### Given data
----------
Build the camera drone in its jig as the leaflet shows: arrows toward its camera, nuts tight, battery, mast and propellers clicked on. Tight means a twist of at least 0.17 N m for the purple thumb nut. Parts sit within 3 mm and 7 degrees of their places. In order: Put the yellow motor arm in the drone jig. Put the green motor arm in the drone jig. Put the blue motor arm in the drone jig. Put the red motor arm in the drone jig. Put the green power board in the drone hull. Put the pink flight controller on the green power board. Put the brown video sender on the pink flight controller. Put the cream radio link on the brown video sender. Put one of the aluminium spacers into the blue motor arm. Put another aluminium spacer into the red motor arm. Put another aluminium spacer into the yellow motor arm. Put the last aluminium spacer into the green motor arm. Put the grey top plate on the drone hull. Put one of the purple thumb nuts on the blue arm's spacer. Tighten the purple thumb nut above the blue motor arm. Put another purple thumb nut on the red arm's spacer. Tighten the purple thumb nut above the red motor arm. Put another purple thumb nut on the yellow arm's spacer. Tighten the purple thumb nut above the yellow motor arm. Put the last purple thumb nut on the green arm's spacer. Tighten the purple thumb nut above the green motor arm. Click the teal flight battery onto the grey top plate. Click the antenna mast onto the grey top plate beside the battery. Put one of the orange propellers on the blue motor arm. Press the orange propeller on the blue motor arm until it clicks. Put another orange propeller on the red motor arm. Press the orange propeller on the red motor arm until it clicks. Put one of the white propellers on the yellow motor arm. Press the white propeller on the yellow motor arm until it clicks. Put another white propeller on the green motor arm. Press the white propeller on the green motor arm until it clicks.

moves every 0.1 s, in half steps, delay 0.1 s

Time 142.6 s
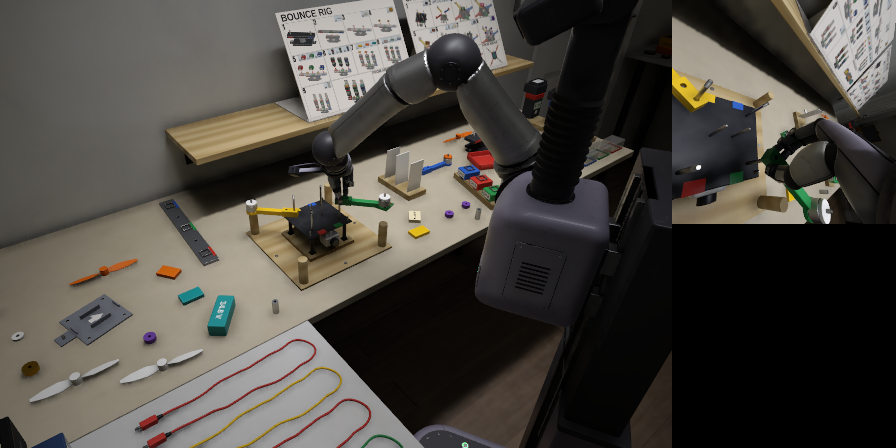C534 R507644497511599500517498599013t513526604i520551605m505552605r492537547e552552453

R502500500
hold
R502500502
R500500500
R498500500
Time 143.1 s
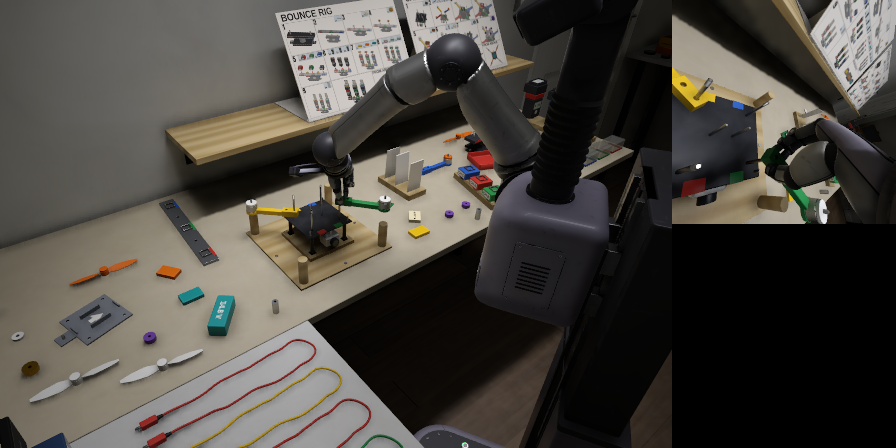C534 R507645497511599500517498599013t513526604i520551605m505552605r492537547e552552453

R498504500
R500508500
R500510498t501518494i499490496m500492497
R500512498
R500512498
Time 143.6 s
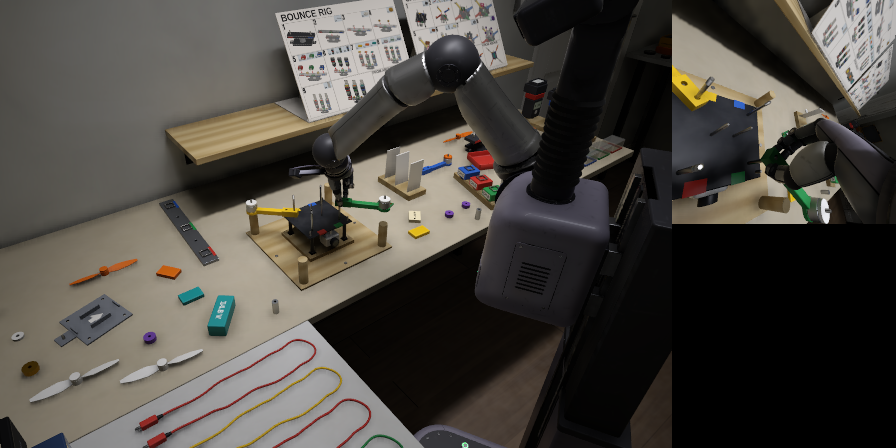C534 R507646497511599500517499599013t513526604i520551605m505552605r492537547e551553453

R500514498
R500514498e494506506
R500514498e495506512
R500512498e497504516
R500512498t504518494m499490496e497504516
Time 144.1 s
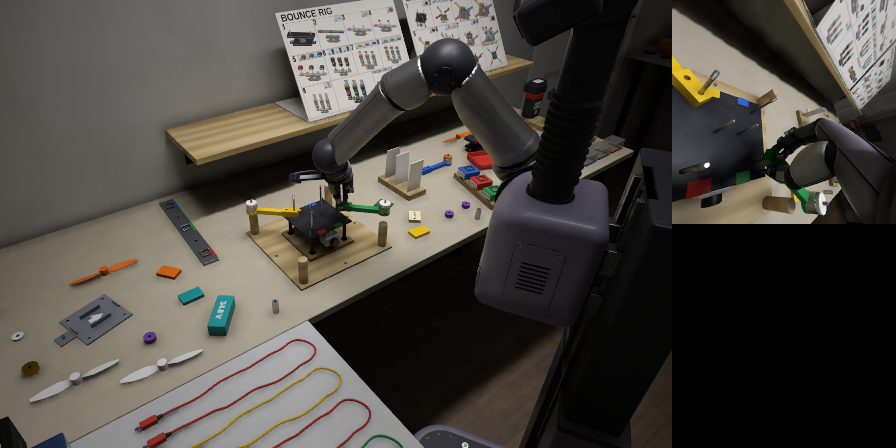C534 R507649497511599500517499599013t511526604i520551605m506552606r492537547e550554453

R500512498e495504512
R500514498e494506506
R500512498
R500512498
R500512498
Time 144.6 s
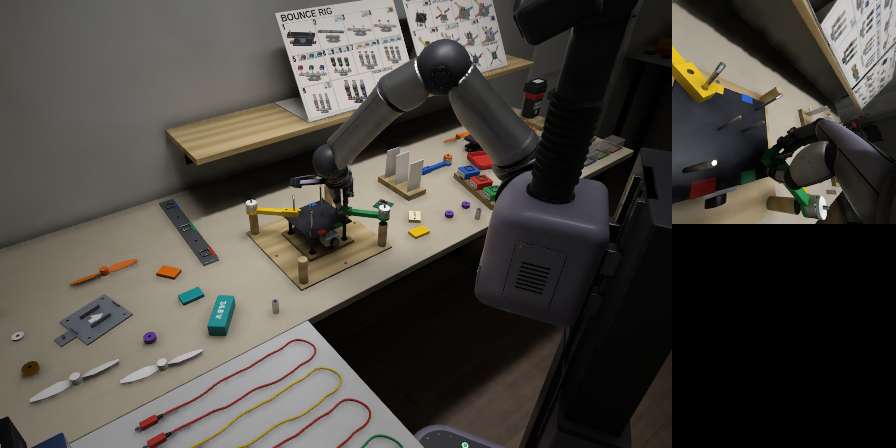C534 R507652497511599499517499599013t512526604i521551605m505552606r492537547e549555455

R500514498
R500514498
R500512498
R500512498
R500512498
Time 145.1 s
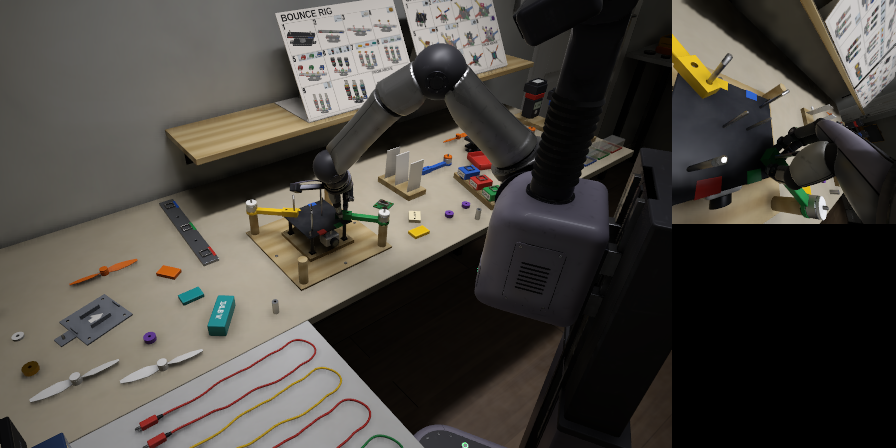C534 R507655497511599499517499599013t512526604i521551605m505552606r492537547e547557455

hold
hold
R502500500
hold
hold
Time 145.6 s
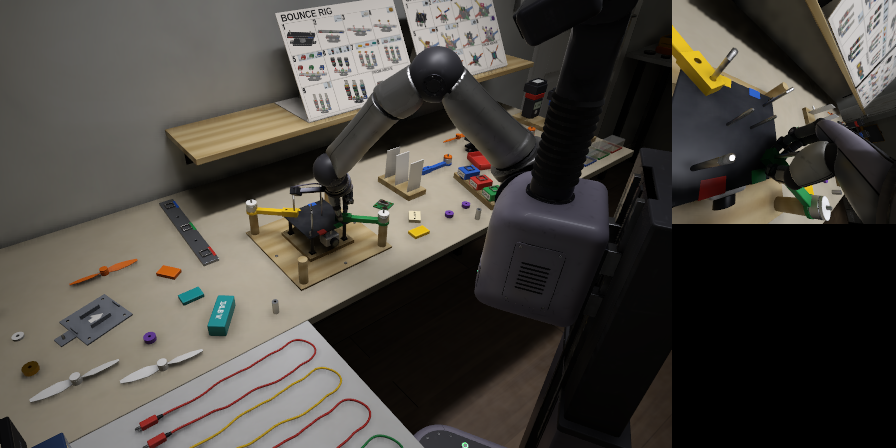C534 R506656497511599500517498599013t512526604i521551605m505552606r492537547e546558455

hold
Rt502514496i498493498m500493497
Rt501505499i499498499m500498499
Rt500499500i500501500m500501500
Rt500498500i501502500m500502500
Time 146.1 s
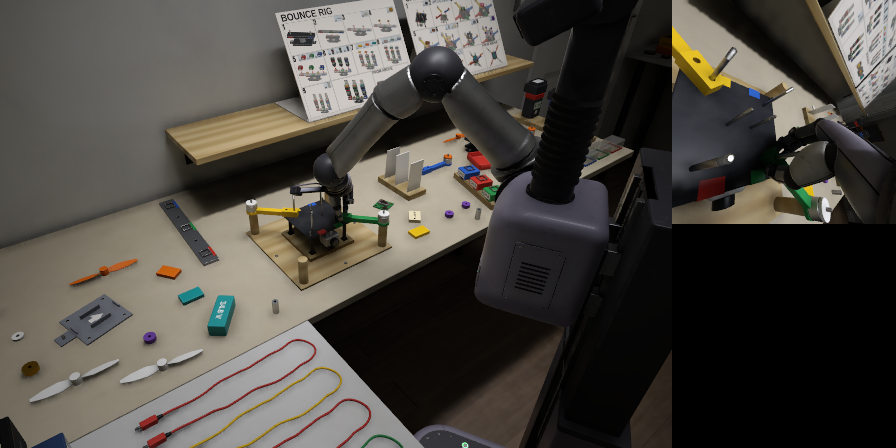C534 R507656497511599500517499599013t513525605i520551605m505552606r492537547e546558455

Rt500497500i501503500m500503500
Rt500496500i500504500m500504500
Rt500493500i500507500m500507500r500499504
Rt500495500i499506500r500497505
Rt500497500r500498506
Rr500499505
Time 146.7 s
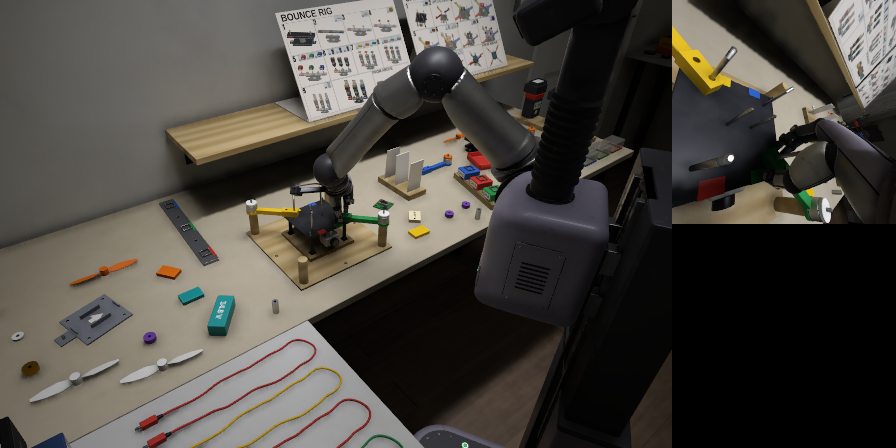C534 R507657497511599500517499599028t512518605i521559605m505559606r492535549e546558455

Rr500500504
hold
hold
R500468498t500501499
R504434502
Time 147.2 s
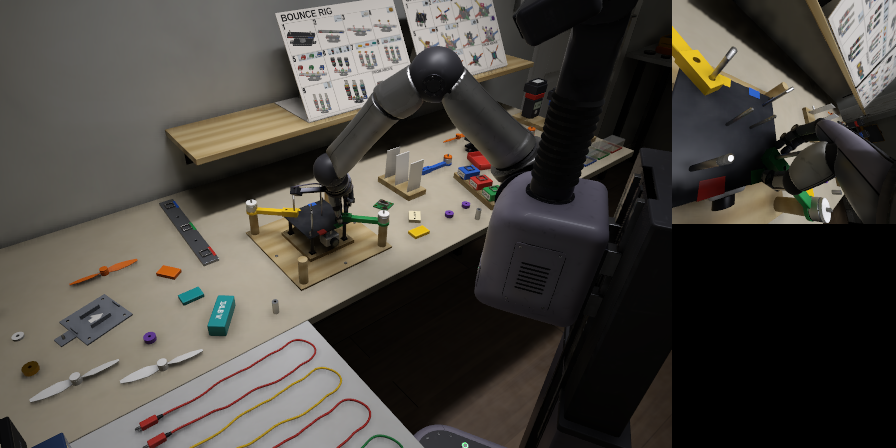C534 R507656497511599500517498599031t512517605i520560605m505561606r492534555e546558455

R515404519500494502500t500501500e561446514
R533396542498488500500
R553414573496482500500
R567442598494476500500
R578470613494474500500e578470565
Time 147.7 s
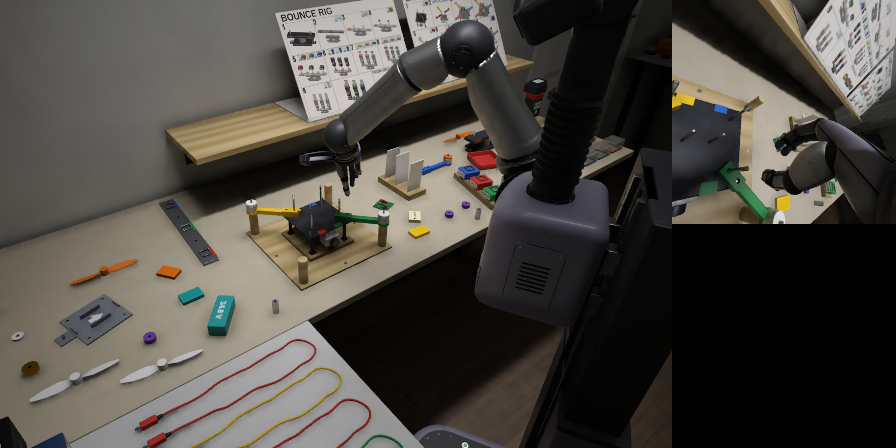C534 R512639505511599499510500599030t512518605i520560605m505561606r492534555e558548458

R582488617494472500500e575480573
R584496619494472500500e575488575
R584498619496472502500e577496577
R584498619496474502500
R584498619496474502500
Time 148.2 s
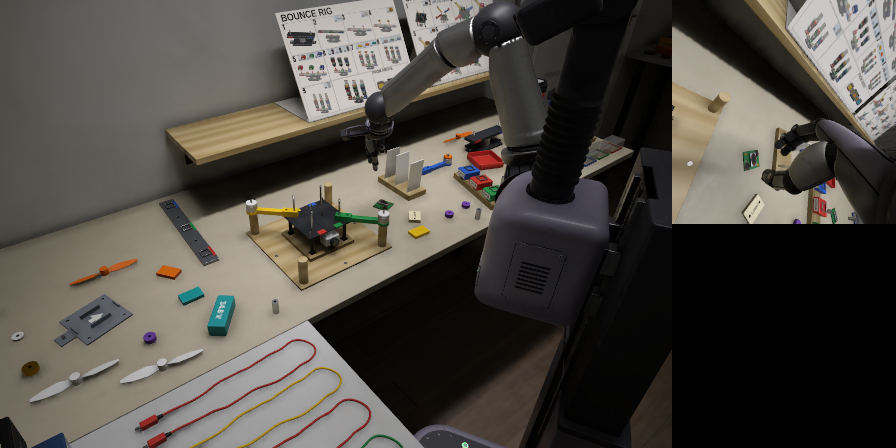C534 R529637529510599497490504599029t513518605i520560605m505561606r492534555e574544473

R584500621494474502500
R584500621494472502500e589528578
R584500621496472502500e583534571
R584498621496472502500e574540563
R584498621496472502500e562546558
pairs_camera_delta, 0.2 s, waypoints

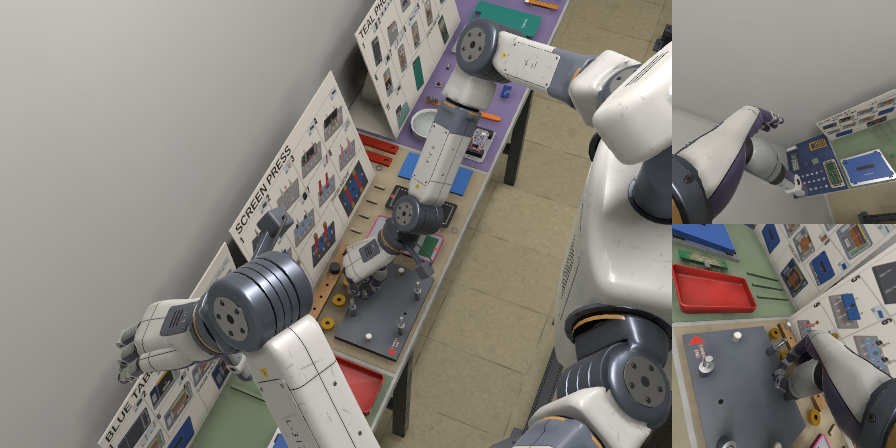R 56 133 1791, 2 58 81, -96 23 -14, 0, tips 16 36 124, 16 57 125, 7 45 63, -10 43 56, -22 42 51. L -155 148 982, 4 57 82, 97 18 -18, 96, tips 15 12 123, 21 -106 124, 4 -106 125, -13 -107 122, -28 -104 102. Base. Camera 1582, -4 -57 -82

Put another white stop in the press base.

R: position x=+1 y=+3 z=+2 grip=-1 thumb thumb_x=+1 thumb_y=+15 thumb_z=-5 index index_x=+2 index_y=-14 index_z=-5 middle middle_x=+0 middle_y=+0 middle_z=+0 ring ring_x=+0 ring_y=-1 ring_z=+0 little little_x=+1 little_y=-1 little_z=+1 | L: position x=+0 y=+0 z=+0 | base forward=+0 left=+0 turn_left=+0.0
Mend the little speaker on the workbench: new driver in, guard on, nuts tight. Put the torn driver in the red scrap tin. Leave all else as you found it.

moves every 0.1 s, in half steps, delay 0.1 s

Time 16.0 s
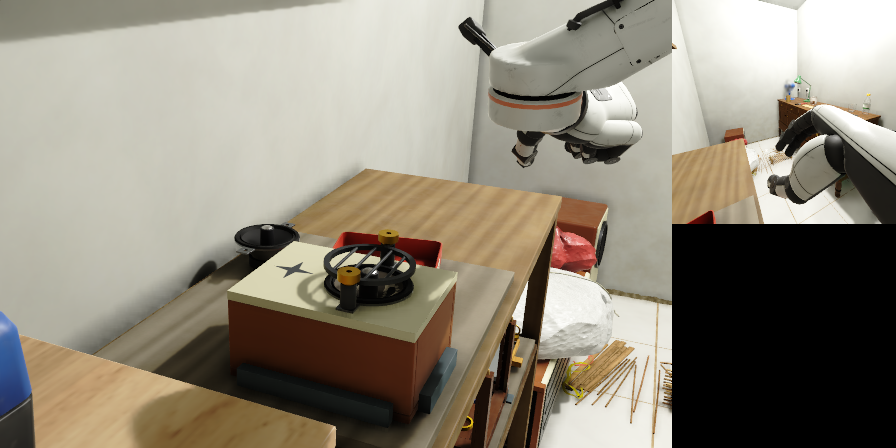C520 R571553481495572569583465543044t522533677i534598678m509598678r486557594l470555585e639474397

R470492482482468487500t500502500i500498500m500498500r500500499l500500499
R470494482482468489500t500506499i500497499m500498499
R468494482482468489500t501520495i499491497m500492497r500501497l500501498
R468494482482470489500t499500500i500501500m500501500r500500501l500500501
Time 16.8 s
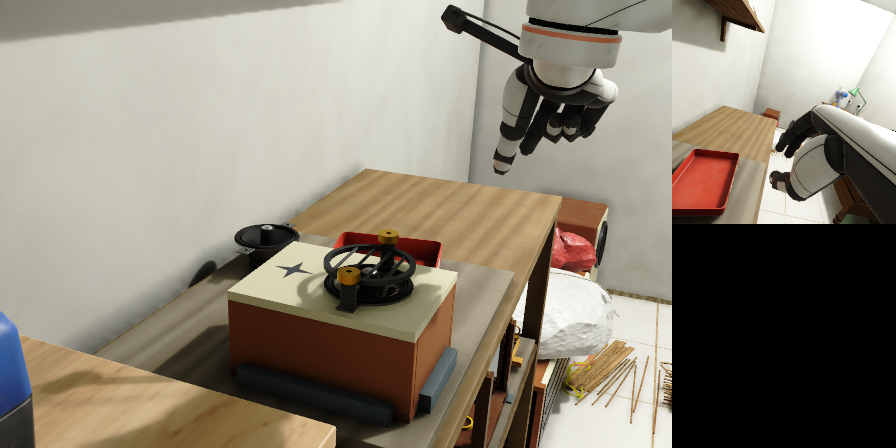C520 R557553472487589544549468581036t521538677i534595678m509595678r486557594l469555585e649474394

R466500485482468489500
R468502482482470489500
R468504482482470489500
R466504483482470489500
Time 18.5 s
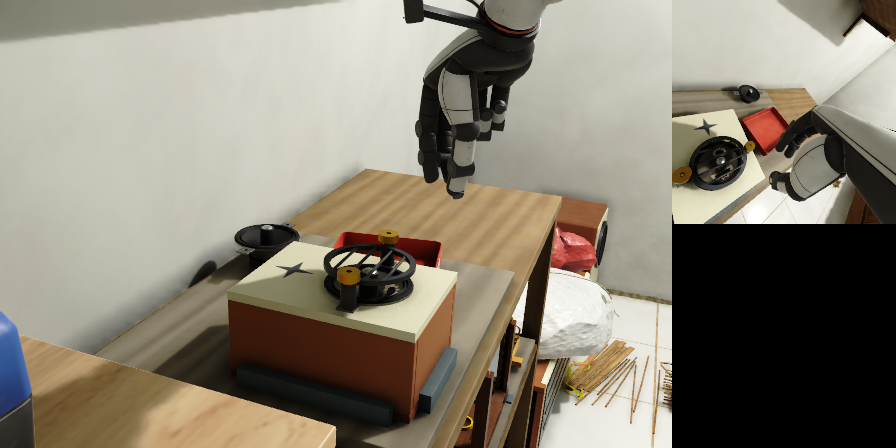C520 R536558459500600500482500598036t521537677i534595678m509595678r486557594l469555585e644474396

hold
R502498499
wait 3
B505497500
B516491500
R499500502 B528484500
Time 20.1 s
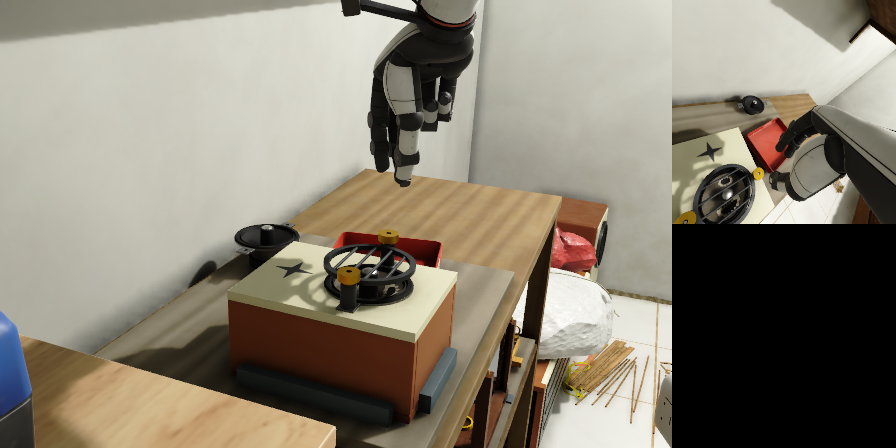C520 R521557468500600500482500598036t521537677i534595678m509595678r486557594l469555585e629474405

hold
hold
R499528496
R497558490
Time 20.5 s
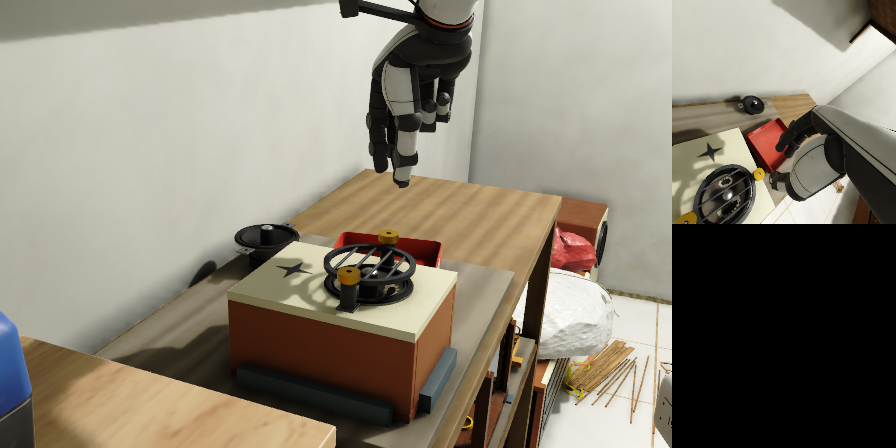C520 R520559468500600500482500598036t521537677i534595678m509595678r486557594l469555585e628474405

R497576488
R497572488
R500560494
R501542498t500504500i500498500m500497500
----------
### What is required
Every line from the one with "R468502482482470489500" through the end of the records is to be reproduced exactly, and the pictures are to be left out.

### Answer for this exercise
R468502482482470489500
R468504482482470489500
R466504483482470489500
Time 18.5 s
C520 R536558459500600500482500598036t521537677i534595678m509595678r486557594l469555585e644474396

hold
R502498499
wait 3
B505497500
B516491500
R499500502 B528484500
Time 20.1 s
C520 R521557468500600500482500598036t521537677i534595678m509595678r486557594l469555585e629474405

hold
hold
R499528496
R497558490
Time 20.5 s
C520 R520559468500600500482500598036t521537677i534595678m509595678r486557594l469555585e628474405

R497576488
R497572488
R500560494
R501542498t500504500i500498500m500497500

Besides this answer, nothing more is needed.